BioMarin will offer support to patients through its BioMarin Patient & Physician Support (BPPS) team. Through BPPS, patients receive live, personalized support by a specialized case manager who will research insurance coverage and alternative benefit options. BPPS will help patients obtain coverage and minimize out-of-pocket expenses and find alternative financial assistance for treatment. To reach a BPPS case manager, please call, toll-free, 1-866-906-61001-866-906-6100 or e-mail email@example.com. For more information about VIMIZIM, please visit www.VIMIZIM.com.
Ultragenyx Pharmaceutical Inc., announced December 4, 2013 the dosing of the first patient in a Phase 1/2 study of recombinant human beta-glucuronidase (rhGUS, UX003) for MPS7, in Manchester, UK. MP7 is an ultra-rare autosomal recessive lysosomal storage disorder characterized by a deficiency of the enzyme beta-glucuronidase that results in a severe multi-system disease.
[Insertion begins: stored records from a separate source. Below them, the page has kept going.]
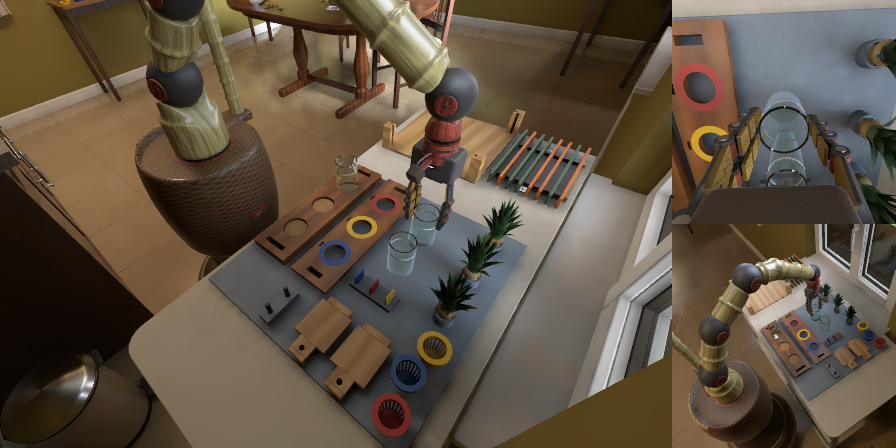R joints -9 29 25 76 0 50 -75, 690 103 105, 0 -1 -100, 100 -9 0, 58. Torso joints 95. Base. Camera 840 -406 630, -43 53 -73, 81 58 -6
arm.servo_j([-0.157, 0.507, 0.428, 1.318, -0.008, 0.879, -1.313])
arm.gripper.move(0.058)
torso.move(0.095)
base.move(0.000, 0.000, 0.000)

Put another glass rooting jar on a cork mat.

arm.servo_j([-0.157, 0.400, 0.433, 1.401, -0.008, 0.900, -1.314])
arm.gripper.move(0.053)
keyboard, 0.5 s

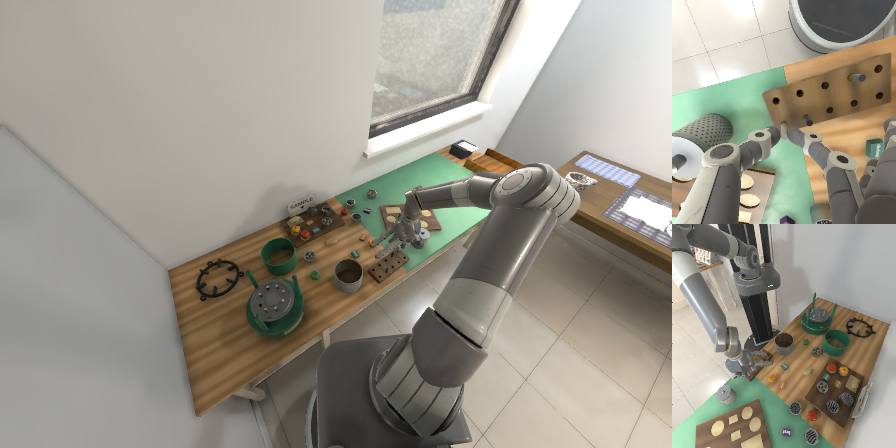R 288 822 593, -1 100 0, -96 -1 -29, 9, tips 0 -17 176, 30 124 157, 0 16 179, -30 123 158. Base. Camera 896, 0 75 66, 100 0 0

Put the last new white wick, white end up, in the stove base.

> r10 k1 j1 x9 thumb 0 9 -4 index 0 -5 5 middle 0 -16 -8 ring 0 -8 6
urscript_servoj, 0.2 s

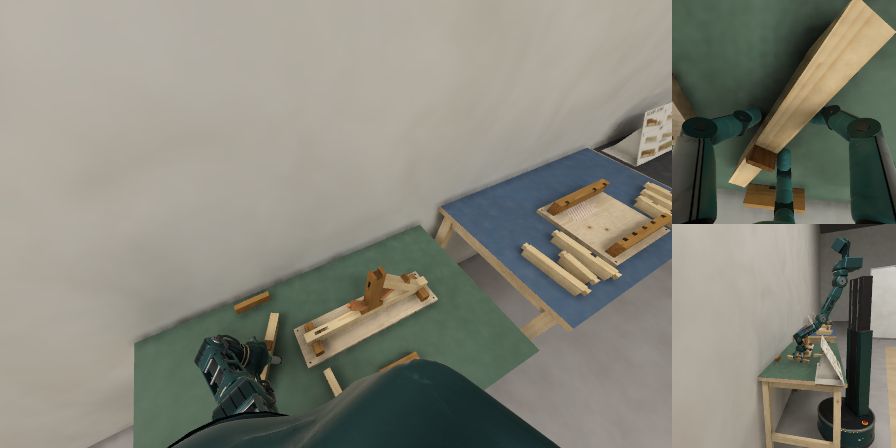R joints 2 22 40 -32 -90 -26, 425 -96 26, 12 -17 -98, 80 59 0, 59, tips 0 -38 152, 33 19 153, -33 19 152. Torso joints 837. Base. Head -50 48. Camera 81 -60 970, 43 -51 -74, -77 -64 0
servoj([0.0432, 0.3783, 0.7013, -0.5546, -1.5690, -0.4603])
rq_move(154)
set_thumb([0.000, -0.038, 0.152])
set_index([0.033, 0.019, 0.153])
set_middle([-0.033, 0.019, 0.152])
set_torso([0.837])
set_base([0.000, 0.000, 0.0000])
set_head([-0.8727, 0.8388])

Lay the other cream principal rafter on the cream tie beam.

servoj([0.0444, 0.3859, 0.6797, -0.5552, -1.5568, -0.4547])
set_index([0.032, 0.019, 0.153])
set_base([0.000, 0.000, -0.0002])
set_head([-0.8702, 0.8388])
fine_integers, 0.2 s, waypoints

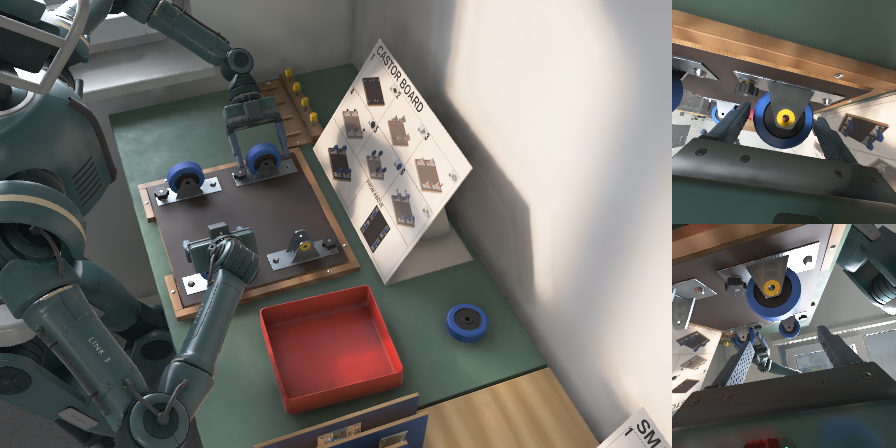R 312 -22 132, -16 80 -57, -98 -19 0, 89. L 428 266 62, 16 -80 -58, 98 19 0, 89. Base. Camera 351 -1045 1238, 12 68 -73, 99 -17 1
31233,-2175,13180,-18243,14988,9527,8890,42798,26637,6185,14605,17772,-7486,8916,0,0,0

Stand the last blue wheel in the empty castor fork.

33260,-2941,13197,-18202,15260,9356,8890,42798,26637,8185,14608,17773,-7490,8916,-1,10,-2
William Sly, MD, Chairman Emeritus of the Department of Biochemistry at Saint Louis University commented, “Patients, families, and researchers have been waiting many years for this advancement in the treatment of MPS7. The initiation of clinical testing of rhGUS is
the culmination of decades of work.”
The Phase 1/2 open-label clinical trial will assess the safety and efficacy of rhGUS in a 12-week primary analysis phase, followed by dose-exploration and long-term extension. Five patients between 5 and 30 years of age inclusive will be enrolled and administered rhGUS every other week via intravenous infusion. Interim data from the Phase 1/2 study is expected in 2014.
“MPS7 is a devastating condition that has been neglected by the drug development community despite 20 years of extensive nonclinical research led by Dr. Sly and his colleagues,” said Emil D. Kakkis, MD, PhD, Chief Executive Officer of Ultragenyx. “The initiation of this Phase 1/2 study is an important milestone for Ultragenyx and for patients with MPS7.
Additional information about the study can be found at:
There currently are no therapy clinical trials for ML II/III.